Forum
- First issue: March 1968; 58 years ago
- Company: Penthouse World Media
- Country: United Kingdom United States
- Language: English
- ISSN: 1043-0210
- OCLC: 19252232

= Penthouse Forum =

Erotic magazine

Penthouse Forum, sometimes simply Forum, is a British/American pornographic magazine published by Penthouse World Media, the parent company of the American magazine Penthouse.

==History and profile==
Penthouse Forum was started in March 1968 in the UK and featured letters, articles on health, medicine psychology and social relationships. Its subtitle was International Journal of Human Relations. The first American edition of Penthouse Forum was published in 1971 and became the fastest-growing national magazine by 1978. In the 1970s, Forum was one of the most-sold magazines in America. In 1996, Forum had 400,000 subscribers.

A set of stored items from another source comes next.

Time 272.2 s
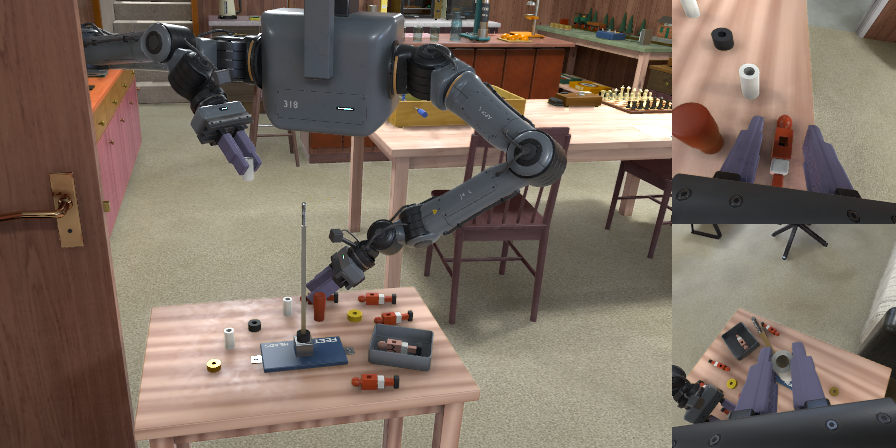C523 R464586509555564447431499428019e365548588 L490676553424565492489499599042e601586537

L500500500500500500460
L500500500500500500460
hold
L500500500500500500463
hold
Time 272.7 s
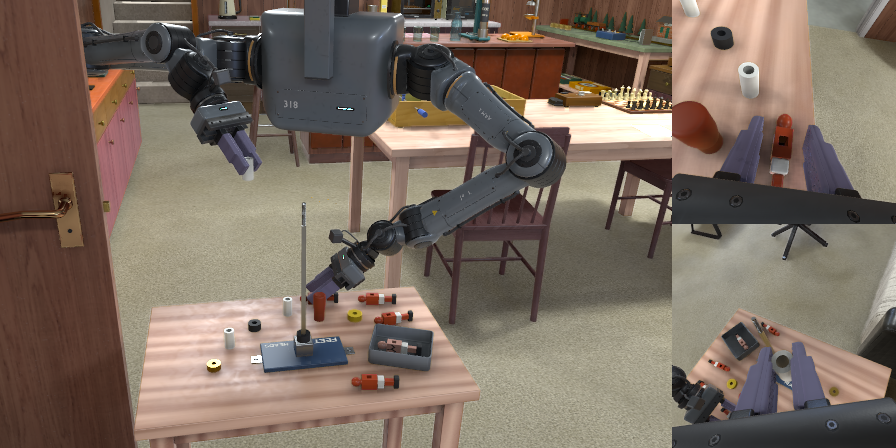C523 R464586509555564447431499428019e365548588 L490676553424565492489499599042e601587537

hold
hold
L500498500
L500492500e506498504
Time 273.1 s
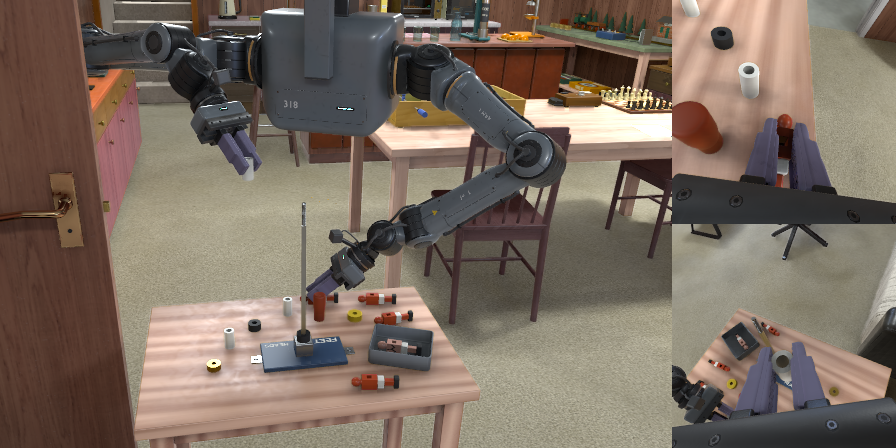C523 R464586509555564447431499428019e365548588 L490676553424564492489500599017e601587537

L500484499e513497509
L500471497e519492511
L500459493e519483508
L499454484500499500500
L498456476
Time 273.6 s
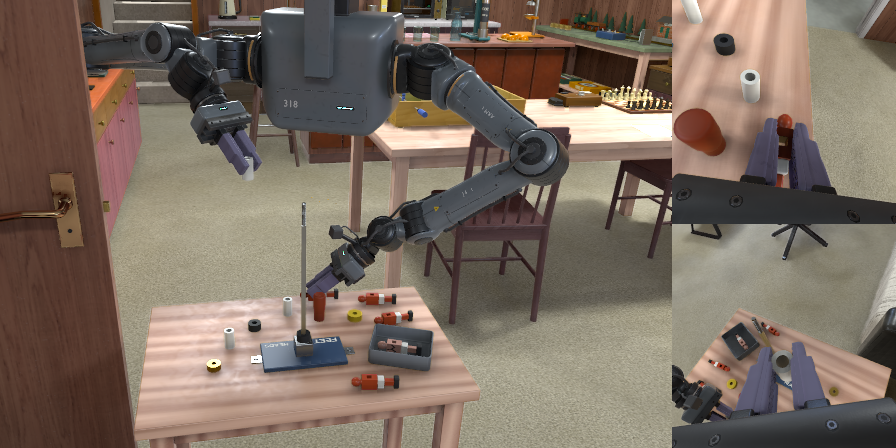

The "letters" section of the magazine became popular, resulting in the creation of another Penthouse publication, Penthouse Letters.

==Notable contributors==
Many of the editorial staff and half of the letterwriters whose contributions were published were women.

Alastair Campbell, a journalist and Tony Blair's former director of communications, was a contributor to the magazine, as was Chad Varah, the founder of The Samaritans charity and an Anglican priest, who was a consultant on sex education for the magazine.

In July 2006 the rights to the British edition were licensed to Trojan Publishing.